The terms "date of bankruptcy" and "bankruptcy," with reference to time, mean the date when the petition was filed, 30 Stat. 544, as amended 52 Stat. 840, 841, and are used accordingly in this opinion.
In No. 168, the District Judge allowed New York City interest to the date of payment, 75 F.Supp. 458, and the Court of Appeals reversed, 168 F.2d 268. In Nos. 200-201, the District Judge allowed the United States and the New York interest only to the date of bankruptcy, 73 F.Supp. 685, and the Court of Appeals affirmed, 168 F.2d 272.
Davie v. Green, 133 F.2d 451.
335 U.S. 811-812.
Those most immediately concerned with administration of the Act have frequently expressed dissatisfaction over the inroads taxes and interest thereon make in the fund available for creditors.
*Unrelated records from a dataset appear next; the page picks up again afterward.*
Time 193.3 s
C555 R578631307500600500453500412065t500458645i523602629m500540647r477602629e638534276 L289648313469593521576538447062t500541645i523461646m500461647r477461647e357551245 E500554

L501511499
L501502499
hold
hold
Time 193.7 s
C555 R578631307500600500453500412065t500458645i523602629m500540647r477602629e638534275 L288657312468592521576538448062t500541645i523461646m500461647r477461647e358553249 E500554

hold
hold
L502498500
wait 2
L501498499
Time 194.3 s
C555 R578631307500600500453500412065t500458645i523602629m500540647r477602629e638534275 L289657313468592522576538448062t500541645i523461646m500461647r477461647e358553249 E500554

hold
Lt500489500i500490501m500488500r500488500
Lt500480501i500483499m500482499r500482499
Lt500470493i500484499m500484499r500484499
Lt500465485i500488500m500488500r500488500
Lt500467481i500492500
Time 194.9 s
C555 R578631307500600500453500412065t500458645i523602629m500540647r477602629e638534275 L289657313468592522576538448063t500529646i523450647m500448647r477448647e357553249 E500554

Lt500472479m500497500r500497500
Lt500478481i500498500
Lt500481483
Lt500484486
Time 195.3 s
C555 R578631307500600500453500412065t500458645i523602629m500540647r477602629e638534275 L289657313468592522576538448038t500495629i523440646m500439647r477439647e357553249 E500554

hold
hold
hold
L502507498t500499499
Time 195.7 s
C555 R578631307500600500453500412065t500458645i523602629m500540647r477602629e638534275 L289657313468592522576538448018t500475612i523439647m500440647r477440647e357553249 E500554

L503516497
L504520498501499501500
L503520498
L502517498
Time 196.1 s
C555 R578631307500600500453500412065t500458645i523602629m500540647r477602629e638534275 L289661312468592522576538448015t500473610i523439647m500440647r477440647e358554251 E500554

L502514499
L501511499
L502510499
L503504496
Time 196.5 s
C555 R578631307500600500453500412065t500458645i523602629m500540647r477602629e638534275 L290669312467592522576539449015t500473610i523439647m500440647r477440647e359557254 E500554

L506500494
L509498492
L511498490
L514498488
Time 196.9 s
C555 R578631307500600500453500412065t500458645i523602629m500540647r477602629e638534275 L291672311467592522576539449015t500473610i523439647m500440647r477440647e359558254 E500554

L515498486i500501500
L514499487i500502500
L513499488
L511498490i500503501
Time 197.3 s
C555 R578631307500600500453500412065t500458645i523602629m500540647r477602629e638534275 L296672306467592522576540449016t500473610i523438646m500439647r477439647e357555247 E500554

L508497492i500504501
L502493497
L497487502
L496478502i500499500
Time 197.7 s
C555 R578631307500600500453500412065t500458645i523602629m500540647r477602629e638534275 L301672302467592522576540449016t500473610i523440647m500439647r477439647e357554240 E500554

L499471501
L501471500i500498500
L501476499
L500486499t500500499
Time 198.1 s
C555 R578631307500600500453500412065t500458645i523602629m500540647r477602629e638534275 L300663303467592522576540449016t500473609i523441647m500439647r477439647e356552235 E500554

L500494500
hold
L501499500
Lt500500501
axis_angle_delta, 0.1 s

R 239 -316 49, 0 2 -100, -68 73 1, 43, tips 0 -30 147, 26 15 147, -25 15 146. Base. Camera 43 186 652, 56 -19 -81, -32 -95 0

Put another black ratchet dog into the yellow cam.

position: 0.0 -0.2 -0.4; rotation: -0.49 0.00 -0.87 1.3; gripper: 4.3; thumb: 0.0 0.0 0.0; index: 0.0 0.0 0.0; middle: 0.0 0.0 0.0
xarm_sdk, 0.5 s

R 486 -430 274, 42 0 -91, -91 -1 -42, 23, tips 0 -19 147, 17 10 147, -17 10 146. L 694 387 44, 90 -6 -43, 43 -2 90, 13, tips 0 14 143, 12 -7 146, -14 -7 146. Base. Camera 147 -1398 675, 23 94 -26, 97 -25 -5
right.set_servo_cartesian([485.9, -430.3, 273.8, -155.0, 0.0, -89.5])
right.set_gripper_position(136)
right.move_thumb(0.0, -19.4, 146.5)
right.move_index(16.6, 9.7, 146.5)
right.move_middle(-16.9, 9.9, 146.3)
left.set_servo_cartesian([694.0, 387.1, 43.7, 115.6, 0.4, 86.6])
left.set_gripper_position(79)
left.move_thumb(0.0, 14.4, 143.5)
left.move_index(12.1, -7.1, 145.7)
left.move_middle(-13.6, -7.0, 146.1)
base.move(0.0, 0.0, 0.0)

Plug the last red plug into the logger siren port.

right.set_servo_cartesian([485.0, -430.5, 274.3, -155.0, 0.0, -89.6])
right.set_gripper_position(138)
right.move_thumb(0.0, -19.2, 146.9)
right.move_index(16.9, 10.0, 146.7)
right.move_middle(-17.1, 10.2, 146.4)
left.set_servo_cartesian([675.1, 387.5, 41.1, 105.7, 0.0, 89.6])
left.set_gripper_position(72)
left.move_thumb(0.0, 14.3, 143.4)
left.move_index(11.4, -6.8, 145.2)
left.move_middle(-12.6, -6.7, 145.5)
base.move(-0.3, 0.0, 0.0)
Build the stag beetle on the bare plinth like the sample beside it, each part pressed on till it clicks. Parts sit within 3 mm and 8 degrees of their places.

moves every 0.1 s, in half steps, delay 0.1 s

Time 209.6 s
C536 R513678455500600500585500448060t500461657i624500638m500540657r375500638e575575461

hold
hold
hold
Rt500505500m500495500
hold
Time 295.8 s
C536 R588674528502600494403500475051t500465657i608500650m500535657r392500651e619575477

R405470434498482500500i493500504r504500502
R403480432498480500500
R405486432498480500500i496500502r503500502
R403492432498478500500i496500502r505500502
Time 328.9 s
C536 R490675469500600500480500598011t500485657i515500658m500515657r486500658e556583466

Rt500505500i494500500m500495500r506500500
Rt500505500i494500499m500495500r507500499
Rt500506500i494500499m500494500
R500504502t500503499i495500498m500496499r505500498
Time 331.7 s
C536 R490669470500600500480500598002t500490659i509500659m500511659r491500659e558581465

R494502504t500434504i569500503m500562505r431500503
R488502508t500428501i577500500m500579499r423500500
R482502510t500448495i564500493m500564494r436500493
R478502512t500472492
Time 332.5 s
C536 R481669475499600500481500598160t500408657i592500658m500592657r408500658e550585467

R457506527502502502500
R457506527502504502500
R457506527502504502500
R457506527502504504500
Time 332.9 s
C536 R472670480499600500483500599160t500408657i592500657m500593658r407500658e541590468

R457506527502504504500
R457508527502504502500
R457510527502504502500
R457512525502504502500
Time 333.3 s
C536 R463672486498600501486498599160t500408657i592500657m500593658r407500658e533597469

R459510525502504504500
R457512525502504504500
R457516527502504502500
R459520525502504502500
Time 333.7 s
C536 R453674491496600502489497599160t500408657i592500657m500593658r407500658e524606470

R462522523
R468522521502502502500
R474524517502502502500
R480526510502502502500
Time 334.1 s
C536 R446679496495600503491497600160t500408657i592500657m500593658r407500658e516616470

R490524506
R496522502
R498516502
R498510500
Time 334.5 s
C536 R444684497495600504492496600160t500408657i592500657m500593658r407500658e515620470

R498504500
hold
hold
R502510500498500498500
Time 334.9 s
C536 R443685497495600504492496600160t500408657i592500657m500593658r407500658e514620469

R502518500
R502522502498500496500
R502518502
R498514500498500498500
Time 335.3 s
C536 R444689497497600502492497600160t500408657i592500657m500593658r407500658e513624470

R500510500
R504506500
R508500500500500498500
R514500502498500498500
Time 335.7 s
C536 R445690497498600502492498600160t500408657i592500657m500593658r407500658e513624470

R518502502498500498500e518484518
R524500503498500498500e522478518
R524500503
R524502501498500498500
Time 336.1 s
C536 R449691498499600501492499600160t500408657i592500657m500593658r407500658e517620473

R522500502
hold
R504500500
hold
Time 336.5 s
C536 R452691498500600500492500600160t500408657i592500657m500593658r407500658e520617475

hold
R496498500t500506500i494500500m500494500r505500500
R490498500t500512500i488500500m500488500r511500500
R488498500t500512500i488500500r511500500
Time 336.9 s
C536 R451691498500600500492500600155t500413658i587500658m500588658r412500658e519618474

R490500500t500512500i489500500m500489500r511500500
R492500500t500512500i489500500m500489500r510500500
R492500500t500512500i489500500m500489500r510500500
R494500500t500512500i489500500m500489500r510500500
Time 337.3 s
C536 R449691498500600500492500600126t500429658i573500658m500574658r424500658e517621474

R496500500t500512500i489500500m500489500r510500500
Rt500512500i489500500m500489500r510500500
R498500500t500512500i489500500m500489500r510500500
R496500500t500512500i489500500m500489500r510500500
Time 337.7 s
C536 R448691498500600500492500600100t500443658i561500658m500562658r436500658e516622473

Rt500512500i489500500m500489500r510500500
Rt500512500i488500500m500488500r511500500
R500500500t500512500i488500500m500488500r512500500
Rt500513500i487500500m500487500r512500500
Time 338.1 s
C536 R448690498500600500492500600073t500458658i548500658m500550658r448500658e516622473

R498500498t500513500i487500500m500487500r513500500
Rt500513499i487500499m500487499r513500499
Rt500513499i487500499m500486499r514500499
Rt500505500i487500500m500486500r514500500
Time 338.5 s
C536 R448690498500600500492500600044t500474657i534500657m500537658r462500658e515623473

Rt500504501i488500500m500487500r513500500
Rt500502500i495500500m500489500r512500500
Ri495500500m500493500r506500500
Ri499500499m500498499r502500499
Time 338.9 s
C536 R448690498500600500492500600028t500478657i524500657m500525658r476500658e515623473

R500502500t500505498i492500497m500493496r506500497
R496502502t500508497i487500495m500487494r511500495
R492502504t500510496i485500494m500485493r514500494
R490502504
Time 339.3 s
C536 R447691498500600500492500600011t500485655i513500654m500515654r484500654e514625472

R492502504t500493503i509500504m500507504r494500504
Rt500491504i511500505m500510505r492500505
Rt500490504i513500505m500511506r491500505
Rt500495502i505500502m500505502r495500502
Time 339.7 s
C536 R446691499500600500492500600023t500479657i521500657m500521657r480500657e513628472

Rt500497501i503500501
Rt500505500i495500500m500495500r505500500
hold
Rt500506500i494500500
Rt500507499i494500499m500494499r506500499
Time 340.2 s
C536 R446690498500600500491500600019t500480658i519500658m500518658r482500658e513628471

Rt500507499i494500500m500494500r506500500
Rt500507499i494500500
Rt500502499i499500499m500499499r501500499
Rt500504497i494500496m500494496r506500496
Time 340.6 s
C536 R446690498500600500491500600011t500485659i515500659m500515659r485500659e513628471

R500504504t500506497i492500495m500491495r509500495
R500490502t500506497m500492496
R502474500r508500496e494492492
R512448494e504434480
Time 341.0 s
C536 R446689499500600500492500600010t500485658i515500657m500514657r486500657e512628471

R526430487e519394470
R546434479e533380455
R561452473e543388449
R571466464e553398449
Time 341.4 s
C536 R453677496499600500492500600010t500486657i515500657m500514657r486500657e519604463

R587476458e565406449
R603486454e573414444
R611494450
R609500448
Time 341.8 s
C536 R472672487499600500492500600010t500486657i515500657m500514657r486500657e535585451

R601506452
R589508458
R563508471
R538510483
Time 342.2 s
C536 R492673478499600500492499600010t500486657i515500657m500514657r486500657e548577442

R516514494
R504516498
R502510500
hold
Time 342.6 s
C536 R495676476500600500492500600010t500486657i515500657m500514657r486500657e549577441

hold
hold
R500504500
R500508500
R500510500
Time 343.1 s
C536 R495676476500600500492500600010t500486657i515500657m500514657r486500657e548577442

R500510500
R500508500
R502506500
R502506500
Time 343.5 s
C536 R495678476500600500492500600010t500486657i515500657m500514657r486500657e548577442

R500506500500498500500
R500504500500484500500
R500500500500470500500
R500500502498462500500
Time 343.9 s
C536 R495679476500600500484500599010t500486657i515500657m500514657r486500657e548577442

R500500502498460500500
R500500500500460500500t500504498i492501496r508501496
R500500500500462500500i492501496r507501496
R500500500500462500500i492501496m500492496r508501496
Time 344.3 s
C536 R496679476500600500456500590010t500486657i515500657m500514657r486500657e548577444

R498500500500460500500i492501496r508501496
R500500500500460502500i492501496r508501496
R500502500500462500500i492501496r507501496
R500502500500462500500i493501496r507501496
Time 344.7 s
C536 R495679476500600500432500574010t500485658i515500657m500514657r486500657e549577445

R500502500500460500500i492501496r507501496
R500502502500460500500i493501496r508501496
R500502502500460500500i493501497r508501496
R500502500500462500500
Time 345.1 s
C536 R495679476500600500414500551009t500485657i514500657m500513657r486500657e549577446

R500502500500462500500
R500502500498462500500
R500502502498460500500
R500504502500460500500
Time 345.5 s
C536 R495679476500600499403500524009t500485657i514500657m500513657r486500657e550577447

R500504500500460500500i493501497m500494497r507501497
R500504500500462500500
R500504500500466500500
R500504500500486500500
For discussions of that and similar practical problems, see 14 J.N.A.Ref.Bankr. 3; 17 id. 129; 18 id. 17; 19 id. 31; 21 id. 106; 22 id. 41; 44 Com.L.J. 411, and 45 id. 370. See also Judge Bright's opinion below, 73 F.Supp. 685, and referees' comments in Matter of Dorsey, 46 A.B.R.(N.S.), 146, and Matter of D. O. Summers Co., 45 A.B.R.(N.S.), 123. The whole subject of tax claims and interest is discussed at length in 3 Collier, Bankruptcy (14th ed., 1941 & 1948 Cum.Supp.)